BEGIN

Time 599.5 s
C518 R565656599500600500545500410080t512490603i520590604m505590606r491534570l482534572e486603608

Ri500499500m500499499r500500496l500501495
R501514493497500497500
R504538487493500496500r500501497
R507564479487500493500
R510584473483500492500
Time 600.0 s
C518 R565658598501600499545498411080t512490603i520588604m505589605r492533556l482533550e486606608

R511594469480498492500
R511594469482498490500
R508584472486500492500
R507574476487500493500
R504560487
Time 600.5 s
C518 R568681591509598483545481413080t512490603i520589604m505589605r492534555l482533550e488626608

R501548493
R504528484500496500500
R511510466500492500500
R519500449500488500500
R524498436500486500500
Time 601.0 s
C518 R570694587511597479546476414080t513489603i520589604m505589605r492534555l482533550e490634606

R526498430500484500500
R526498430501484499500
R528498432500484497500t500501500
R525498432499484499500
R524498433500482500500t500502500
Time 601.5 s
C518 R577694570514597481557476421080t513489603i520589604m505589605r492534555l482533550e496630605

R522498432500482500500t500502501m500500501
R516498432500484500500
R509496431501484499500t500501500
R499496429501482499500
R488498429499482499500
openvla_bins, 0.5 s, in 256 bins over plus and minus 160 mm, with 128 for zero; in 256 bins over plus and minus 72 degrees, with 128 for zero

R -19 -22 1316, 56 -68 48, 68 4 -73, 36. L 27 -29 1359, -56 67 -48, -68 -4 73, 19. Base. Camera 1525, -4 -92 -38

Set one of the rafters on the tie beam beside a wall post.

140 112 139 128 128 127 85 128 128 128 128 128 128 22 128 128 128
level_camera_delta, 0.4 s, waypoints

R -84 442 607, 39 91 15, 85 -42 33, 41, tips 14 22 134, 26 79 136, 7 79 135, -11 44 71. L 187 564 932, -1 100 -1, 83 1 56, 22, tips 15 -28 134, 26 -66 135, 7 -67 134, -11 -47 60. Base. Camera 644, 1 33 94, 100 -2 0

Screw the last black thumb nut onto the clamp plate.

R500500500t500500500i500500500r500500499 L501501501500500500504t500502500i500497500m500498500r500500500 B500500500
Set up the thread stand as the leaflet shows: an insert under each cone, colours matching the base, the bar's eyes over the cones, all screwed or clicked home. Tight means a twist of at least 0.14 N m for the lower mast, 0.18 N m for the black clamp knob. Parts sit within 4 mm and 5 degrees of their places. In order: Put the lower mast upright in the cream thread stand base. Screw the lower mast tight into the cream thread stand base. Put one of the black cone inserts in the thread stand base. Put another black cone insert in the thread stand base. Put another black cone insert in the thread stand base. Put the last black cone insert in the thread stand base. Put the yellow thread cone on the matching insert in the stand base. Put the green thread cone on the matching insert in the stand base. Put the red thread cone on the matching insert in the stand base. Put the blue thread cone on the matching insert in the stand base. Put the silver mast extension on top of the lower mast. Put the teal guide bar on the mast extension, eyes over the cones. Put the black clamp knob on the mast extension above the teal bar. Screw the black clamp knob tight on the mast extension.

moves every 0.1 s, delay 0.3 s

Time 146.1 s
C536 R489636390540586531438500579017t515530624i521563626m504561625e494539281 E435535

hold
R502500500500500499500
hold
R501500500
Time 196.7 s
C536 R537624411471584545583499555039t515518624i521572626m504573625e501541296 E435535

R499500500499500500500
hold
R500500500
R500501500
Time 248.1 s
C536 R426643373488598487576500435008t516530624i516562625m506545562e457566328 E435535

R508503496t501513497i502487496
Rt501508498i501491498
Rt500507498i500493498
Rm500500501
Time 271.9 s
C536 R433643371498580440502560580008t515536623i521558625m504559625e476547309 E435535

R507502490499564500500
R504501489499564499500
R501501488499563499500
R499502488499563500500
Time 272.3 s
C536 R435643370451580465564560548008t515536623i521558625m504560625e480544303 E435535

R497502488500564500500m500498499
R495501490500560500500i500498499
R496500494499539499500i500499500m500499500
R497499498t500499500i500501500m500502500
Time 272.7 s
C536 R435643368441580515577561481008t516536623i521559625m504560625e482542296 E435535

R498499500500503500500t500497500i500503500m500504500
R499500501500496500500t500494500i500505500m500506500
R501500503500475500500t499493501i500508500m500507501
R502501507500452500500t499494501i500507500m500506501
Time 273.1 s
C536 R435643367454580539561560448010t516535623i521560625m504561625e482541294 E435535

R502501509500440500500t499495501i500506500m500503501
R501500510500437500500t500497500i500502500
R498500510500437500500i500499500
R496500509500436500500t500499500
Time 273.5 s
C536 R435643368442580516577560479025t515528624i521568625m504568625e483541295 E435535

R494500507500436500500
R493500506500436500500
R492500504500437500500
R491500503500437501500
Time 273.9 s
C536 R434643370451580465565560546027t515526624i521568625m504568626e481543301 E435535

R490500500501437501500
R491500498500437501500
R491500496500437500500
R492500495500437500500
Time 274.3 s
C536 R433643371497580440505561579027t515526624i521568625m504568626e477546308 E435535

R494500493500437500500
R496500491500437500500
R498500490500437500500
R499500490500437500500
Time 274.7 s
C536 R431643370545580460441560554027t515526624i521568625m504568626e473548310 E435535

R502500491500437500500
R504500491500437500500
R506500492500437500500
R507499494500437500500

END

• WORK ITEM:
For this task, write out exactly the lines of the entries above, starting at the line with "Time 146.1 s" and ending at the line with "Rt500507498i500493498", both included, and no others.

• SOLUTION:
Time 146.1 s
C536 R489636390540586531438500579017t515530624i521563626m504561625e494539281 E435535

hold
R502500500500500499500
hold
R501500500
Time 196.7 s
C536 R537624411471584545583499555039t515518624i521572626m504573625e501541296 E435535

R499500500499500500500
hold
R500500500
R500501500
Time 248.1 s
C536 R426643373488598487576500435008t516530624i516562625m506545562e457566328 E435535

R508503496t501513497i502487496
Rt501508498i501491498
Rt500507498i500493498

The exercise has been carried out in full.